The other thing with Ebola — our risk of dying from it, even if infected, is far less than occurs in Africa. This is because we have better nutrition and health in general, are not co-infected with parasites or HIV, and have better supportive care. Part of the extremely high mortality in Africa is the inability to provide even basic intravenous fluid replacement.
Infection control
What we need to do with Ebola is the same as for any other infectious disease — “universal precautions.” We need to place close attention to hygiene and disinfection, and continue careful isolation of patients ill with infections in hospitals. This is effective, when done properly.
One of my concerns however, from working in a variety of hospitals across the country, is that hospitals are increasingly taking short-cuts with infection control. I have voiced this concern previously regarding the control of superbugs — many hospitals are increasingly short-staffed, and nurses, in particular, are responsible for more patients than they used to be.

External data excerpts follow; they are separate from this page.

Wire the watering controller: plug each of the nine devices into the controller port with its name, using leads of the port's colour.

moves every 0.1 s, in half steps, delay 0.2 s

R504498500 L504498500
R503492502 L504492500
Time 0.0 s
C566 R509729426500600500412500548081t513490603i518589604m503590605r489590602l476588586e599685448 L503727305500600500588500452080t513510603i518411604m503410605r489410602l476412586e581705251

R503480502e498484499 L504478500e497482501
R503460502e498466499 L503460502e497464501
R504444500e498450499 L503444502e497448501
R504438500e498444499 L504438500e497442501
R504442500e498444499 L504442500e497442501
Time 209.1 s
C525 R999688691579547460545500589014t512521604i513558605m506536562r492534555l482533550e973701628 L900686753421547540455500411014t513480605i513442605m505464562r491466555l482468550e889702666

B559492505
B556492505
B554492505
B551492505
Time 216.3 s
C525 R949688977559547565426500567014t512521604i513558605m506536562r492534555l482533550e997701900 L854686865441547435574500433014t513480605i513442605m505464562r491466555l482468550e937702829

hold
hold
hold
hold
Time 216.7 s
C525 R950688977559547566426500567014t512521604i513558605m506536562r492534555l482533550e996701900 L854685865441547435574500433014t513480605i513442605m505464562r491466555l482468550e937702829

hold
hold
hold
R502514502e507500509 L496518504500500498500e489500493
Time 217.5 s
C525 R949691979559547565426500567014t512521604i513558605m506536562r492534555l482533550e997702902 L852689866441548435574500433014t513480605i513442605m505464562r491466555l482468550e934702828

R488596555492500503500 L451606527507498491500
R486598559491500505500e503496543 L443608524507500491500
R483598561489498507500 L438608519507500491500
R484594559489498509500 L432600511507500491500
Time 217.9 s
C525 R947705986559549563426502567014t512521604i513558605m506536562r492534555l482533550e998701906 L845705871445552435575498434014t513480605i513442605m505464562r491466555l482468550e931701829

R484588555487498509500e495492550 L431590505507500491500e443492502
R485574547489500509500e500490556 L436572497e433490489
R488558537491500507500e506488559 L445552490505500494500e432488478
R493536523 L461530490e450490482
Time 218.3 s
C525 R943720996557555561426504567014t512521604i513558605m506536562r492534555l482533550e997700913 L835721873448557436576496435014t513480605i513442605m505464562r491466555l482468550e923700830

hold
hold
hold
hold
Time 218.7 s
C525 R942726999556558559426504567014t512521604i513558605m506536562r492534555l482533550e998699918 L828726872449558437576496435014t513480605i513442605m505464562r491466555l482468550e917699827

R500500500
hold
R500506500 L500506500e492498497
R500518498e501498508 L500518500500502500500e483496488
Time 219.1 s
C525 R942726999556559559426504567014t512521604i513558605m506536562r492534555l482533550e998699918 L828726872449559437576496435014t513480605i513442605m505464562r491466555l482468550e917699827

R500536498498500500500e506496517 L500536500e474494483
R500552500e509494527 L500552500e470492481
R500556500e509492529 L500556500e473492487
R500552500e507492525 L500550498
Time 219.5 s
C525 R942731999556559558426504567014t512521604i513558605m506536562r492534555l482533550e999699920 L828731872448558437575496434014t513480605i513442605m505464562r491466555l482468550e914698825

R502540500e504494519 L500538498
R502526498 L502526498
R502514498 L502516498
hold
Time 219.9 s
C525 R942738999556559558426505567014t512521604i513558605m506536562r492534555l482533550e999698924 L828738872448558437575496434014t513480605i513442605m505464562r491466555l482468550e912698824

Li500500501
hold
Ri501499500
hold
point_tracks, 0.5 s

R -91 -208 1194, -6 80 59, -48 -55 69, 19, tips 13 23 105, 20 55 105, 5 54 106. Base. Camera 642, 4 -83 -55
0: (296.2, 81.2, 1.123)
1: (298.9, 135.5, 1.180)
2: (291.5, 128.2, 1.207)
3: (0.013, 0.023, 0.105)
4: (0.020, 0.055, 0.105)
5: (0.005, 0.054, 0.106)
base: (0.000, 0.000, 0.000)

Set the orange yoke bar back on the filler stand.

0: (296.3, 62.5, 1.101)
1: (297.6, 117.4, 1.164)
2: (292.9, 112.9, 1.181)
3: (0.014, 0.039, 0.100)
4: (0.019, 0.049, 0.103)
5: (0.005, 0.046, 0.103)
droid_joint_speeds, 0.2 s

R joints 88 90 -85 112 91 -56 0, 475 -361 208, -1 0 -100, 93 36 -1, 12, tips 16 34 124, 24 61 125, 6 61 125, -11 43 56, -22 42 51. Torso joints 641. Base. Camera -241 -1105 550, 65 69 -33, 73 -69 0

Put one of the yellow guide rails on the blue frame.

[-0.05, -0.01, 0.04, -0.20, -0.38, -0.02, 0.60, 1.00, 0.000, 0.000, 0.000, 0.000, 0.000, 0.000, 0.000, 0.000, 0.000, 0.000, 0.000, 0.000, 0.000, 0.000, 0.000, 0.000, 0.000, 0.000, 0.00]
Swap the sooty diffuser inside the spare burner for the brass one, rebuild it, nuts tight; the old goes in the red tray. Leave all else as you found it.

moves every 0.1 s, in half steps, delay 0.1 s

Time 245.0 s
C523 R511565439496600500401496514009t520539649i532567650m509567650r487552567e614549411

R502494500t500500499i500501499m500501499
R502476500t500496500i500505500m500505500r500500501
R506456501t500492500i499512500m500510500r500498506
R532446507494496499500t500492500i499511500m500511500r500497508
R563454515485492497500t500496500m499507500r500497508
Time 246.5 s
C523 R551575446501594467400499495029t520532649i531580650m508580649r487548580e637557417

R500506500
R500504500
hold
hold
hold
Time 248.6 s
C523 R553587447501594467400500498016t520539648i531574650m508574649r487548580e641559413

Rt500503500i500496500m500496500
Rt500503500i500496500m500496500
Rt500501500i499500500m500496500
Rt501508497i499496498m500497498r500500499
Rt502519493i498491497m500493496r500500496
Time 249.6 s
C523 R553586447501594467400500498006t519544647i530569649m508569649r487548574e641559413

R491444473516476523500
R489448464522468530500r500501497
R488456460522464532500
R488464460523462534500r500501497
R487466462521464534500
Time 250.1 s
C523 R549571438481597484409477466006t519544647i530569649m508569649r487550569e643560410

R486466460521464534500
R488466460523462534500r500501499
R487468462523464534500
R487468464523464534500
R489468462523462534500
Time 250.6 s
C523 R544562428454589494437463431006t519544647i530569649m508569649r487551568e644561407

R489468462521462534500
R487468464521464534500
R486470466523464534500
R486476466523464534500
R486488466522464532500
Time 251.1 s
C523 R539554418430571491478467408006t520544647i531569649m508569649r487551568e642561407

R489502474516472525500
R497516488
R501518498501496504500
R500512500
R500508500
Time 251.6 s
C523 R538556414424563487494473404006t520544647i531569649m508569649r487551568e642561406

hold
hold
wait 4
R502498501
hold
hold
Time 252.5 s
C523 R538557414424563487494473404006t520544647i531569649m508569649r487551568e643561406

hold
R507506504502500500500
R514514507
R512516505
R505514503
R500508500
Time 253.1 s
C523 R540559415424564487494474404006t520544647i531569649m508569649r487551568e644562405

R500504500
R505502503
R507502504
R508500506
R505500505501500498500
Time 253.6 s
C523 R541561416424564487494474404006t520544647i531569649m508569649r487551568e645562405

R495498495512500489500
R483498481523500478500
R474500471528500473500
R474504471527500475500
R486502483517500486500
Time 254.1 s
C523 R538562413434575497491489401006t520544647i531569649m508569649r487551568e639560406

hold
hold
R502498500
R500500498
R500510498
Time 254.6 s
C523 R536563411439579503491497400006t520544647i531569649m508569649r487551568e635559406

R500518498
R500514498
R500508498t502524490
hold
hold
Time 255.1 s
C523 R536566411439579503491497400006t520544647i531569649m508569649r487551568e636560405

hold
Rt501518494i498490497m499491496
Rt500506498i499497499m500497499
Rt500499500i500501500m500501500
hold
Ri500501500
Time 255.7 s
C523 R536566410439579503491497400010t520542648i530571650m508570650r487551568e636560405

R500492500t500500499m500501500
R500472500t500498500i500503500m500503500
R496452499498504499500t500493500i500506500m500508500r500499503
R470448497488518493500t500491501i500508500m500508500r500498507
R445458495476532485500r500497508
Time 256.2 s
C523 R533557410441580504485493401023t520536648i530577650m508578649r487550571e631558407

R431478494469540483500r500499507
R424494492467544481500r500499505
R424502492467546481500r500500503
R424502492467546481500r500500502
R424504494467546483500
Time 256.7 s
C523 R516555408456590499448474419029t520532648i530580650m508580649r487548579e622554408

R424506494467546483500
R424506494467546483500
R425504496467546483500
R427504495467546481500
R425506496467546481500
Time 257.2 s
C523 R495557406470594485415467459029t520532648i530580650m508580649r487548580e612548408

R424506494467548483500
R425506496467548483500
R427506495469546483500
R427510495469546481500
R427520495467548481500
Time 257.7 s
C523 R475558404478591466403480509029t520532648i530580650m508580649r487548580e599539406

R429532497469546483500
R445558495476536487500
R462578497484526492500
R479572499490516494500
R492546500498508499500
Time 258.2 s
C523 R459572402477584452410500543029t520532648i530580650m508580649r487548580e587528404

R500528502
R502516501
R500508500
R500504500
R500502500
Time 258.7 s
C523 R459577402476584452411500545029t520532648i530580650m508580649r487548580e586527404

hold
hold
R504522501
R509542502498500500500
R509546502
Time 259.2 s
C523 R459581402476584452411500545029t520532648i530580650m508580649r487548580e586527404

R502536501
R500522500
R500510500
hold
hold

Better hospitals have good isolation equipment and ongoing infection control training. They provide adequate personal protective equipment (PPE) and dedicate supplies like blood pressure cuffs and stethoscopes to specific isolation rooms. Others are penny wise and pound foolish, refusing to provide dedicated isolation equipment or thorough training, citing cost concerns.
I call on the CDC and State Health Departments to focus some of their attention away from bioterrorism preparedness and Ebola, to remedial infection control 101. That is the way they can help protect the country from any infectious diseases threat.
Dr. Frieden: “Bottom line, I have no doubt that we will control this importation or case so that it does not spread widely in this country .... It is certainly possible that someone who had contact with this individual could develop Ebola, but there is no doubt in my mind it will stop here.” I agree — if all hospitals beef up their infection control training and practices.
In the meantime, instead of fueling xenophobia and conspiracy theories, if people want to help control this epidemic, a good start would be by relaying accurate information and donating to one of the great groups working to stem the outbreak in Africa, such as Doctors without Borders.